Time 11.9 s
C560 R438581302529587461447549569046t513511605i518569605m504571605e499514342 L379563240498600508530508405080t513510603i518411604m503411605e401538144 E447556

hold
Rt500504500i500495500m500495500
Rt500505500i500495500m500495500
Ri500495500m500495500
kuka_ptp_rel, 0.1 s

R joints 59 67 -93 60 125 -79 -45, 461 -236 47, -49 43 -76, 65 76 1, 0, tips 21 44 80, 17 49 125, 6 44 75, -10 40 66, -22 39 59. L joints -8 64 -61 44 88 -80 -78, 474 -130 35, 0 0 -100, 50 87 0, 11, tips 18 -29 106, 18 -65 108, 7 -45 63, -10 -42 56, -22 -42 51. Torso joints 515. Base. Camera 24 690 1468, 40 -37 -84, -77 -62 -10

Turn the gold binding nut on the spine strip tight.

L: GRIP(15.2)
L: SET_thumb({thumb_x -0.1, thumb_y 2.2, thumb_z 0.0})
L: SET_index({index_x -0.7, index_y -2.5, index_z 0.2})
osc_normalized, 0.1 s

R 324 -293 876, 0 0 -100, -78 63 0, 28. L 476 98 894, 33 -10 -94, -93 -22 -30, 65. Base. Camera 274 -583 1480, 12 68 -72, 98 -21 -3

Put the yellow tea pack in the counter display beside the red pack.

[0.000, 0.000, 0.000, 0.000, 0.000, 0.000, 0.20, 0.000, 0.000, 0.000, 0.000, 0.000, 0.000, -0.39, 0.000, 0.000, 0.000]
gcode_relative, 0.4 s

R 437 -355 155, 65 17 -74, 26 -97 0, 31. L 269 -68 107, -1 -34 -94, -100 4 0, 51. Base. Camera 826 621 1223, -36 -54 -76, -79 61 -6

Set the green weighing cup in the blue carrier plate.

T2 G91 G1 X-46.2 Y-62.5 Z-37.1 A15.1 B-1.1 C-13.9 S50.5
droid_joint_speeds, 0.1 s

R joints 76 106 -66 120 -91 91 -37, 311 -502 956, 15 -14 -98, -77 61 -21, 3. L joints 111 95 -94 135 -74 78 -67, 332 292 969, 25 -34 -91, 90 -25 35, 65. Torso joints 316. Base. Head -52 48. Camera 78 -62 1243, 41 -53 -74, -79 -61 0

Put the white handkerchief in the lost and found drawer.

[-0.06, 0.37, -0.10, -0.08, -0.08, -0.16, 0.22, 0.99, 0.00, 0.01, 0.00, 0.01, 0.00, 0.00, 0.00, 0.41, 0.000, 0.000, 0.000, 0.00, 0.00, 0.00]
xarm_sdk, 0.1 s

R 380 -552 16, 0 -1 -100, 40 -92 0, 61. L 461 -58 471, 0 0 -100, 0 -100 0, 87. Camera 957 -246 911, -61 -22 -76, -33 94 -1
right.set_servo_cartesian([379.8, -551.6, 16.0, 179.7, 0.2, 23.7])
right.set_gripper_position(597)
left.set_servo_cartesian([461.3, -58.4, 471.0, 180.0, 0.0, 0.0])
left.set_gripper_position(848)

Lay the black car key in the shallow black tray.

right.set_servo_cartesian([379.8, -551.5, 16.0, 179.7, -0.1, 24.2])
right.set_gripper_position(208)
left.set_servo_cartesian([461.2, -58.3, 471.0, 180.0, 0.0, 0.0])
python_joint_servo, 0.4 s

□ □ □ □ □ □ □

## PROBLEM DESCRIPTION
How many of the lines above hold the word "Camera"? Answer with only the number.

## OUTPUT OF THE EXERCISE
5